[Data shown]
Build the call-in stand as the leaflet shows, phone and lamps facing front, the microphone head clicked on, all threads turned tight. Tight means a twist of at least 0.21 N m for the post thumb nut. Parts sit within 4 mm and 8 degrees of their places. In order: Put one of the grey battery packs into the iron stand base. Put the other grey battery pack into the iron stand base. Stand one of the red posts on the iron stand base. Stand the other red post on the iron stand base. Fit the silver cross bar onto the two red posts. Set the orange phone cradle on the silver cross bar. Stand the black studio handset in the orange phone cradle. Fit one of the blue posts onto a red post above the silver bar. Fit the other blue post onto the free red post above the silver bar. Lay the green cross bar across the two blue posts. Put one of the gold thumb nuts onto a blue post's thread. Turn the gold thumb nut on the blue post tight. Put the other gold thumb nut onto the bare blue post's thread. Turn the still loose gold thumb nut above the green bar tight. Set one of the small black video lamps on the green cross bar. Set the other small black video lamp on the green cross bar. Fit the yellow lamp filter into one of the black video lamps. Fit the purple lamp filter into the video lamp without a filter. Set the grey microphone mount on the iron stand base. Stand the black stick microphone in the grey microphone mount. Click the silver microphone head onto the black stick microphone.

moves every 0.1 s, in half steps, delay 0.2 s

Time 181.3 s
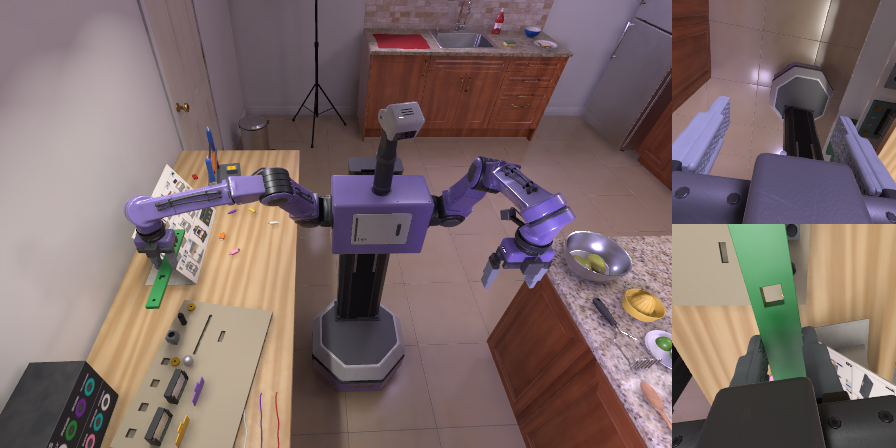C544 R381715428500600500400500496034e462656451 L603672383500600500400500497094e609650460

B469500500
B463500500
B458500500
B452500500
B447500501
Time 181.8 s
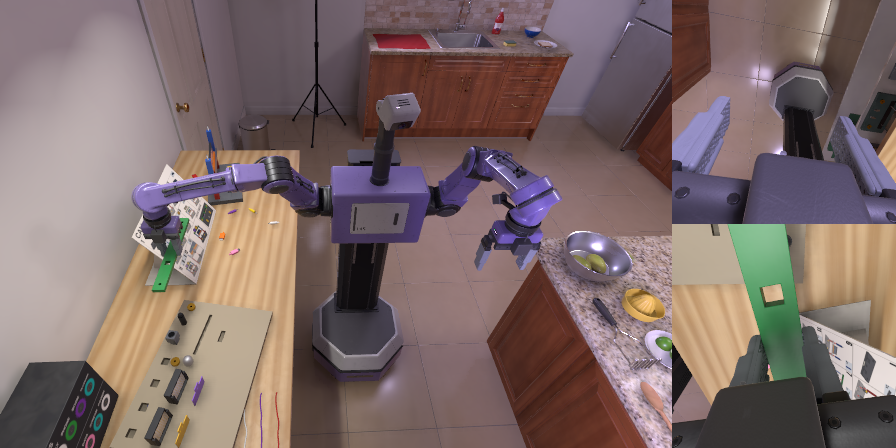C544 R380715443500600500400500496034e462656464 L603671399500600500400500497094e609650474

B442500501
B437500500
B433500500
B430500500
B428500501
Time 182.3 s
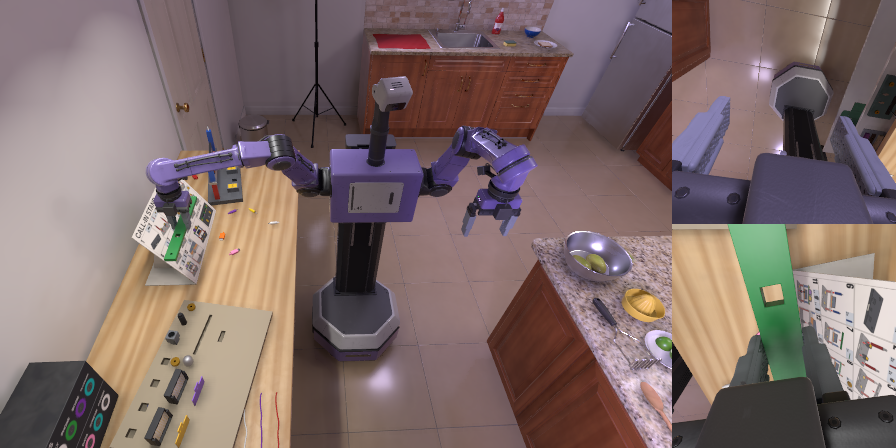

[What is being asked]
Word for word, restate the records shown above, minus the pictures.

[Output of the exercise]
Build the call-in stand as the leaflet shows, phone and lamps facing front, the microphone head clicked on, all threads turned tight. Tight means a twist of at least 0.21 N m for the post thumb nut. Parts sit within 4 mm and 8 degrees of their places. In order: Put one of the grey battery packs into the iron stand base. Put the other grey battery pack into the iron stand base. Stand one of the red posts on the iron stand base. Stand the other red post on the iron stand base. Fit the silver cross bar onto the two red posts. Set the orange phone cradle on the silver cross bar. Stand the black studio handset in the orange phone cradle. Fit one of the blue posts onto a red post above the silver bar. Fit the other blue post onto the free red post above the silver bar. Lay the green cross bar across the two blue posts. Put one of the gold thumb nuts onto a blue post's thread. Turn the gold thumb nut on the blue post tight. Put the other gold thumb nut onto the bare blue post's thread. Turn the still loose gold thumb nut above the green bar tight. Set one of the small black video lamps on the green cross bar. Set the other small black video lamp on the green cross bar. Fit the yellow lamp filter into one of the black video lamps. Fit the purple lamp filter into the video lamp without a filter. Set the grey microphone mount on the iron stand base. Stand the black stick microphone in the grey microphone mount. Click the silver microphone head onto the black stick microphone.

moves every 0.1 s, in half steps, delay 0.2 s

Time 181.3 s
C544 R381715428500600500400500496034e462656451 L603672383500600500400500497094e609650460

B469500500
B463500500
B458500500
B452500500
B447500501
Time 181.8 s
C544 R380715443500600500400500496034e462656464 L603671399500600500400500497094e609650474

B442500501
B437500500
B433500500
B430500500
B428500501
Time 182.3 s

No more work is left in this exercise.